« Clemenceau, pour le moment, tout le monde veut l’oublier. C’est la raison pour laquelle je ne vous ai pas repris dans mon cabinet. Vous étiez trop proches, lui et vous. »
Aristide Briand passe un moment pénible. Arrivé à ce niveau de responsabilité, on se justifie rarement devant un fonctionnaire comme moi.
« Olivier, je vais avoir besoin de vous… » Emploi du prénom, ton paternaliste, la voix se fait chaleureuse. Le Président du Conseil poursuit :
« L’Etat ne veut à aucun prix acheter le dirigeable Clément-Bayard. 500 000 francs, c’est trop cher. En outre, l’état-major reste peu convaincu de l’utilité de tels engins en cas de guerre. Ils se révèlent trop sensibles au vent ou aux tirs d’artillerie.
En attendant, nous serions ravis que la société de notre compatriote M. Clément fasse une bonne affaire avec le régime du tsar qui s’est montré, lui, intéressé. A vous de démontrer aux Russes que la chute dans la Seine de l’appareil, avant-hier, ne remet pas en cause sa fiabilité et que le contrat de vente peut être signé. Vous avez carte blanche mais restez discret. Adolphe Clément a un caractère parfois un peu ombrageux et ne doit pas sentir que vous tirez les ficelles. Si vous réussissez, je vous prends comme conseiller. »
J’entre en contact immédiatement avec Arthur Raffalovitch, l’économiste et financier un peu trouble qui se charge de « placer » les emprunts russes sur Paris, à grand renfort de pots de vin à tous les rédacteurs spécialisés de la presse française.
Raffalovitch, tout content qu’un représentant de l’Etat daigne utiliser ses services, enchanté d’acquérir ainsi un début de respectabilité, appelle, sous mes yeux, Vladimir Kokovtsov, ministre des Finances à Saint Petersbourg.
Vladimir Kokovtsov; ministre des Finances russe, placerait bien une nouvelle tranche d’emprunt sur la place de Paris
L’échange a lieu en russe mais j’arrive à comprendre que l’affaire pourrait se conclure si le gouvernement continue à donner son aval pour de nouvelles tranches d’emprunt émises dans les prochains mois à la Bourse de Paris.
A mon tour de joindre Georges Cochery, notre ministre des Finances, toujours très à l’aise dans la régulation des marchés financiers (il se vante à qui veut l’entendre, d’être à l’origine du décret sur les agents de change).
Georges Cochery, ministre des Finances, a remplacé Joseph Caillaux à la rue de Rivoli. « Je n’ai pas à donner au soleil l’autorisation de se lever… »
Sa réponse est un modèle de souplesse radicale socialiste :
« Cher ami, je n’ai pas à donner au soleil l’autorisation de se lever.

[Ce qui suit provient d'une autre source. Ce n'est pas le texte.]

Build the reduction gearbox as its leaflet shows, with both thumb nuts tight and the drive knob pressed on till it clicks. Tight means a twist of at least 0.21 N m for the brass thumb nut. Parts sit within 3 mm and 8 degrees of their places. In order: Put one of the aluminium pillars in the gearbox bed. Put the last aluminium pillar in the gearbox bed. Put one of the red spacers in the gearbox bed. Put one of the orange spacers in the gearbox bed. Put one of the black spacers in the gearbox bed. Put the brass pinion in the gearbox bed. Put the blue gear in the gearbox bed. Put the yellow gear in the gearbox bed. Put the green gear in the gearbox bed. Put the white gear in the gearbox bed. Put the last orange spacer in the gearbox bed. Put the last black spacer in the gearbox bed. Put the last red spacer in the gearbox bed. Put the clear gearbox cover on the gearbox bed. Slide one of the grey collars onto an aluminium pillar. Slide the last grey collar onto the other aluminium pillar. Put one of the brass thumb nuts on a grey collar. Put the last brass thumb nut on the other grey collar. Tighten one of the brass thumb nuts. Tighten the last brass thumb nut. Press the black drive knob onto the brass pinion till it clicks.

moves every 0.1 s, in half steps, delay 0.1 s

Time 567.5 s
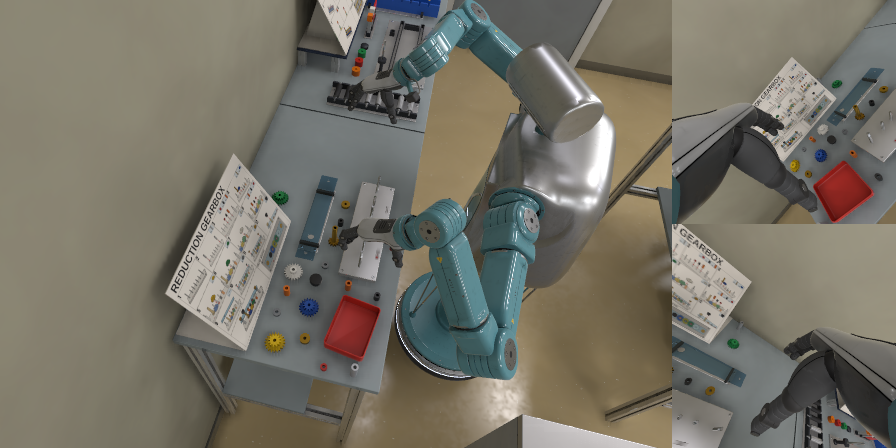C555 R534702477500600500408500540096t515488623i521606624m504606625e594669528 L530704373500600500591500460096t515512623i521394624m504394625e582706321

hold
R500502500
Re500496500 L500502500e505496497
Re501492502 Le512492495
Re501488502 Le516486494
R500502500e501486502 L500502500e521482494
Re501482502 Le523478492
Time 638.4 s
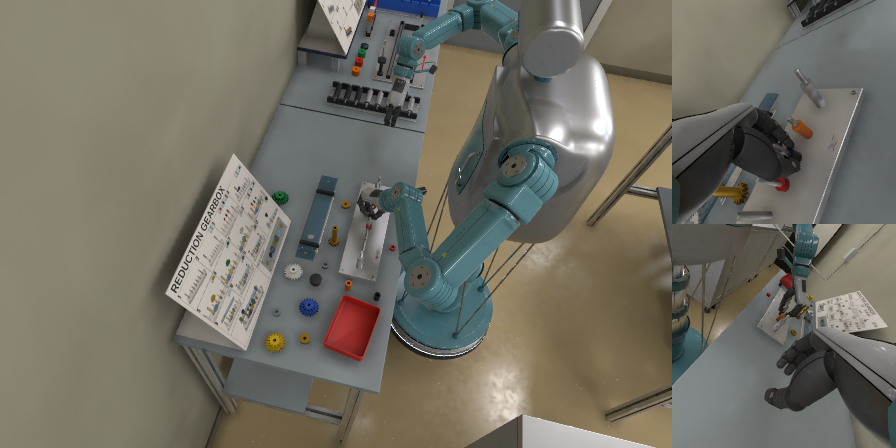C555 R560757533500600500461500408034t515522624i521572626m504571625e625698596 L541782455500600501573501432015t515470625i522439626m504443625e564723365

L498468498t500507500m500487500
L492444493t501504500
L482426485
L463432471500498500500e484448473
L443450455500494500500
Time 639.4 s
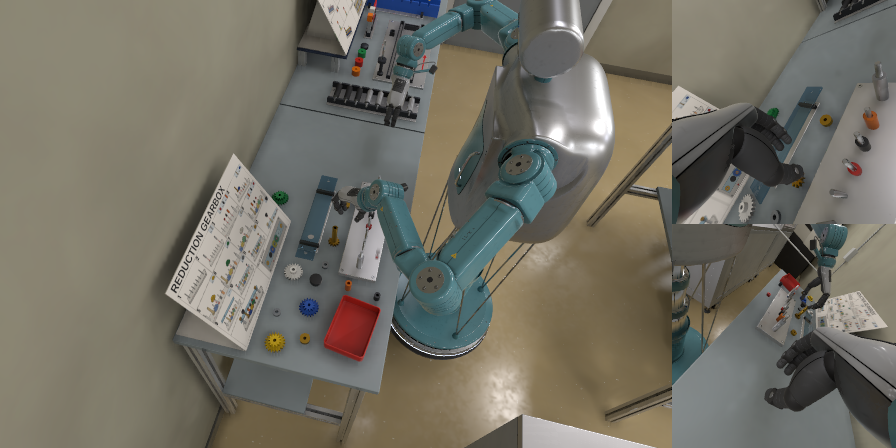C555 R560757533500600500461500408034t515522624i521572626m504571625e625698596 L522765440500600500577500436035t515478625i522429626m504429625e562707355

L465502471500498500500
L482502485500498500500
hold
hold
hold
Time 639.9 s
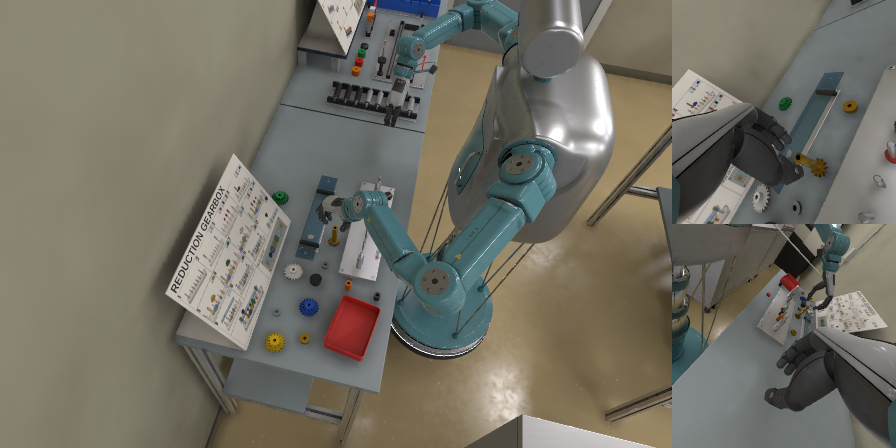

Pour les emprunts russes, c’est la même chose. Nos liens avec le régime du tsar, dans le cadre de l’Entente cordiale, ont une telle importance stratégique que ce n’est pas un petit ministre comme moi qui pourrait s’opposer à l’émission d’une nouvelle série d’emprunts sur la place de Paris. Et comme d’habitude, la Banque de France représentera le ministère des Finances russe dans cette opération.
Vous pouvez donc rassurer vos interlocuteurs. J’espère en retour, que la vente du Clément-Bayard pourra se conclure. »
Pendant ce temps, Adolphe Clément avance dans ses contacts avec l’état-major russe. Il promet tout : la réparation de l’appareil dans des délais très rapides et une livraison dans la foulée. Il commence même à engager des discussions sur ses autres secteurs d’activité que sont les aéroplanes et les automobiles.
Au bout de cinq heures d’échanges ininterrompus avec les généraux du tsar, il m’appelle enthousiaste :
« Tout se débloque. Manifestement, votre intervention auprès du ministre des Finances a pesé lourd. Il ne manque plus qu’un élément. Il faudrait rebaptiser le dirigeable avec un nom russe. Vous avez une idée ? »
Je cherche un instant dans ma mémoire un terme que pourrait plaire au tsar. Il faudrait un nom d’animal prestigieux. L’aigle royal ?
Raffalovitch me glisse :
« Cela se dit Berkut, en russe. »
La proposition de nom est transmise et l’état-major russe donne son accord pour la vente, avec paiement dès livraison de l’appareil.
Je viens de gagner ma place au cabinet d’Aristide Briand.
Félicitations!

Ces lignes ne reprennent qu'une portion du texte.